Is it our responsibility to inspire students? I think so, if
by inspire we mean encourage creative activity and engage in intellectual
discussion. Is it our responsibility to teach social activism? I’m alarmed by
this idea. It implies a particular kind of activism as an end goal. We aren’t
elected leaders and our students are individuals with their own histories, interests,
and agency. (Even their apathy may be a kind of agency, a way to adjust to or
resist a particular educational dynamic. And we should recognize this.) I think
we should be attempting to understand our students’ lifeworlds (in order to
meet them in real dialogue) rather than rocking their worlds.
Last fall, I took a seminar on culture and education with
several K-12 teachers. Each week I was amazed and humbled by their dedication
to understanding their students’ diverse backgrounds and values. They worked to
develop curriculums and evaluations that met students’ needs rather than
imposing their own cultural standards on the classroom. This is not to say they
didn’t demand and encourage growth.
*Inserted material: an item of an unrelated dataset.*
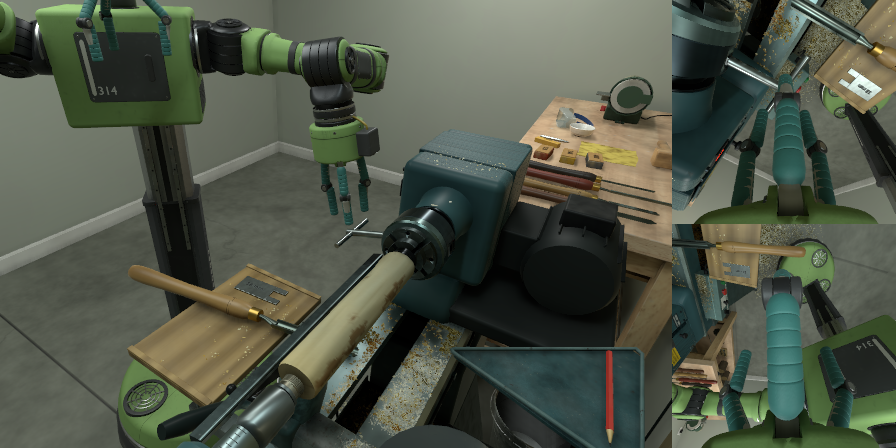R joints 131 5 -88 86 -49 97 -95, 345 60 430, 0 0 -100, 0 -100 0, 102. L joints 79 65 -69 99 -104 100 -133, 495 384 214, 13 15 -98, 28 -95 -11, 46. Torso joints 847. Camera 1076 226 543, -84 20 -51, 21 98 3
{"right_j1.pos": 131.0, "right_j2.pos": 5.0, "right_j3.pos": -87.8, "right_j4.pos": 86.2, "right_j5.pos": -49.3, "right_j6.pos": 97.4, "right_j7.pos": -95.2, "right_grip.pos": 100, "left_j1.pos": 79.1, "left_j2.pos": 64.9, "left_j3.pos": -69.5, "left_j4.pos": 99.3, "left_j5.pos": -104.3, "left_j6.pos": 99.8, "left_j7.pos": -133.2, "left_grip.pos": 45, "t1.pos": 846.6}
But there is a difference between opening
minds (in a cultural of thoughtful dialogue) and mobilizing minds.
Certainly, I think we should expose students to new ideas
and make the familiar strange. (I think we’d have more a open-minded
student-population if we required everyone to take an anthropology class.) We
can model respectful dialogue and thoughtful engagement. We can suggest ways
for students to self-reflect and become aware of their own biases. We can speak
persuasively and demonstrate the power of words and ideas for our students. We
can remind them to evaluate the author(s) behind a text and consider an
audience’s probable reaction to it. We can encourage them to ask questions and
we can try to give them honest answers. But we do not have (and I would not
want) the power to change their minds. Such change is internal and multi-faceted
(and mysterious) and students’ minds are their own.